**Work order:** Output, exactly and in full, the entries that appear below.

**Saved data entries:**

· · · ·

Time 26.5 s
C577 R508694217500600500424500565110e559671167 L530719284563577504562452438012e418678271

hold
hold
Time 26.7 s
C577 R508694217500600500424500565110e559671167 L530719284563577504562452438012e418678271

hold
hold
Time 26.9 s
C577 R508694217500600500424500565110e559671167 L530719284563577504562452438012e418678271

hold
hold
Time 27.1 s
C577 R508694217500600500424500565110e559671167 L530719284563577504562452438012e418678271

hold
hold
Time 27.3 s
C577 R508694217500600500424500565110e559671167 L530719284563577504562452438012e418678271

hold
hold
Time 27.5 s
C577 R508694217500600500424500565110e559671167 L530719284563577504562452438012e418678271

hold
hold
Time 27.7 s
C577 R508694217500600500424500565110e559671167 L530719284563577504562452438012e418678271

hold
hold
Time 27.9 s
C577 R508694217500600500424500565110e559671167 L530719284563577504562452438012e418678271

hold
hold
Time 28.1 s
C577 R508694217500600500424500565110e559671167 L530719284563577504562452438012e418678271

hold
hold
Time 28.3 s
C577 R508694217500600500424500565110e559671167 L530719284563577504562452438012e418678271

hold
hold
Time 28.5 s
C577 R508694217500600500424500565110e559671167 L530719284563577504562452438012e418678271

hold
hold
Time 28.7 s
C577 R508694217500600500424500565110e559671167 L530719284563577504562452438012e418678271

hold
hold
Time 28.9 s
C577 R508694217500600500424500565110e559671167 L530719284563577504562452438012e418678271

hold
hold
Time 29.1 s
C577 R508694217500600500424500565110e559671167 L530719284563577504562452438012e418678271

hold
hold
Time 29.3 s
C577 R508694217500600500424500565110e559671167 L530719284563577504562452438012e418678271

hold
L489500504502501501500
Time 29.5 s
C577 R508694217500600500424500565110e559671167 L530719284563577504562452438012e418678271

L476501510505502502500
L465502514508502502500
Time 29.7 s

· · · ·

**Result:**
Time 26.5 s
C577 R508694217500600500424500565110e559671167 L530719284563577504562452438012e418678271

hold
hold
Time 26.7 s
C577 R508694217500600500424500565110e559671167 L530719284563577504562452438012e418678271

hold
hold
Time 26.9 s
C577 R508694217500600500424500565110e559671167 L530719284563577504562452438012e418678271

hold
hold
Time 27.1 s
C577 R508694217500600500424500565110e559671167 L530719284563577504562452438012e418678271

hold
hold
Time 27.3 s
C577 R508694217500600500424500565110e559671167 L530719284563577504562452438012e418678271

hold
hold
Time 27.5 s
C577 R508694217500600500424500565110e559671167 L530719284563577504562452438012e418678271

hold
hold
Time 27.7 s
C577 R508694217500600500424500565110e559671167 L530719284563577504562452438012e418678271

hold
hold
Time 27.9 s
C577 R508694217500600500424500565110e559671167 L530719284563577504562452438012e418678271

hold
hold
Time 28.1 s
C577 R508694217500600500424500565110e559671167 L530719284563577504562452438012e418678271

hold
hold
Time 28.3 s
C577 R508694217500600500424500565110e559671167 L530719284563577504562452438012e418678271

hold
hold
Time 28.5 s
C577 R508694217500600500424500565110e559671167 L530719284563577504562452438012e418678271

hold
hold
Time 28.7 s
C577 R508694217500600500424500565110e559671167 L530719284563577504562452438012e418678271

hold
hold
Time 28.9 s
C577 R508694217500600500424500565110e559671167 L530719284563577504562452438012e418678271

hold
hold
Time 29.1 s
C577 R508694217500600500424500565110e559671167 L530719284563577504562452438012e418678271

hold
hold
Time 29.3 s
C577 R508694217500600500424500565110e559671167 L530719284563577504562452438012e418678271

hold
L489500504502501501500
Time 29.5 s
C577 R508694217500600500424500565110e559671167 L530719284563577504562452438012e418678271

L476501510505502502500
L465502514508502502500
Time 29.7 s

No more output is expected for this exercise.